Erwin “Cannonball” Baker began his record-breaking, transcontinental motorcycle trip in 1915. Wearing leather riding trousers and carrying a one-gallon canteen, he mounted his V-twin 1000cc Stutz Indian motorcycle and headed east toward Yuma, Arizona, with a raging sandstorm at his back.
To combat thirst, Baker used the old Native American method of carrying a small pebble under his tongue. On the second day of the trip he ran out of fuel just a few miles short of Agua Caliente, Arizona, and was forced to push his bike in the 48 C (119 F) desert heat.
Equipped with a Smith & Wesson .38, Baker fought off a pack of dogs in Fort Apache. Dogs continued to hamper his trip; in Ellsworth, Kansas, a shepherd dog attacked his bike. “This dog seemed to have a great desire for the Goodyear rubber of my front tire,” he explained. “The dog took a fall out of me which put me in bad shape, as I slid along the road on my elbows and knees. I kept the tire and the dog lost his life.”

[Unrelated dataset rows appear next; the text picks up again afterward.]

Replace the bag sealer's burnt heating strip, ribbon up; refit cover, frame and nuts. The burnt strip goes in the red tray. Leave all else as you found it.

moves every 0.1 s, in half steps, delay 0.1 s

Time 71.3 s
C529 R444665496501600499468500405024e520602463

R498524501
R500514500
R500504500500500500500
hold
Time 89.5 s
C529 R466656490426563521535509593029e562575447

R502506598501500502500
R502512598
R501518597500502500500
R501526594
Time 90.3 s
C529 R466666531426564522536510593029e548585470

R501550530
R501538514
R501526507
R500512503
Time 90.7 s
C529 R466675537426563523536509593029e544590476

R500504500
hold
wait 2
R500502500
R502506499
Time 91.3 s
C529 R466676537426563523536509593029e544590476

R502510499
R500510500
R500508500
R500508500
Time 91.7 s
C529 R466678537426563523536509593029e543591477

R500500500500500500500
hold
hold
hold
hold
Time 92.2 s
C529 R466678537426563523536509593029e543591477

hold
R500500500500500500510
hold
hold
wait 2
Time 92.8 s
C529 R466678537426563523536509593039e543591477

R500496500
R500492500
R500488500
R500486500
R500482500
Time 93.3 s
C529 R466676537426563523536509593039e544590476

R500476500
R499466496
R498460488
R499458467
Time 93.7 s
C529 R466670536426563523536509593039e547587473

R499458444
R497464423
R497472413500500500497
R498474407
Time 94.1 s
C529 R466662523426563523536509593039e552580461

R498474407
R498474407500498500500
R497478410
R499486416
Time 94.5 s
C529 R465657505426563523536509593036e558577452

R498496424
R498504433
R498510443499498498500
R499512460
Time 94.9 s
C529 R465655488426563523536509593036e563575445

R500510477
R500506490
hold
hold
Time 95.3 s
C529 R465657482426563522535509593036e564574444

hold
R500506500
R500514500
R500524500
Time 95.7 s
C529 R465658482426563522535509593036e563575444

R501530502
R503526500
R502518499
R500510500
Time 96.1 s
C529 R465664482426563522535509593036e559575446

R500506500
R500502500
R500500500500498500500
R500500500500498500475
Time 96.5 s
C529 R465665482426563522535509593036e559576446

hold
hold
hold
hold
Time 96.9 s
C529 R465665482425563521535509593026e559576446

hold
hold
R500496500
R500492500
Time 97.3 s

Baker travelled 3,379 miles (5,438 kilometers) in 11 days and 11 hours across the U.S. Due to the poor roads and primitive “cradle-spring” shock absorption of his bike, he rode most of the way standing up.
A writer from New York gave Edwin the nickname “Cannonball” from the Cannonball Express, a train famous for running great non-stop distances.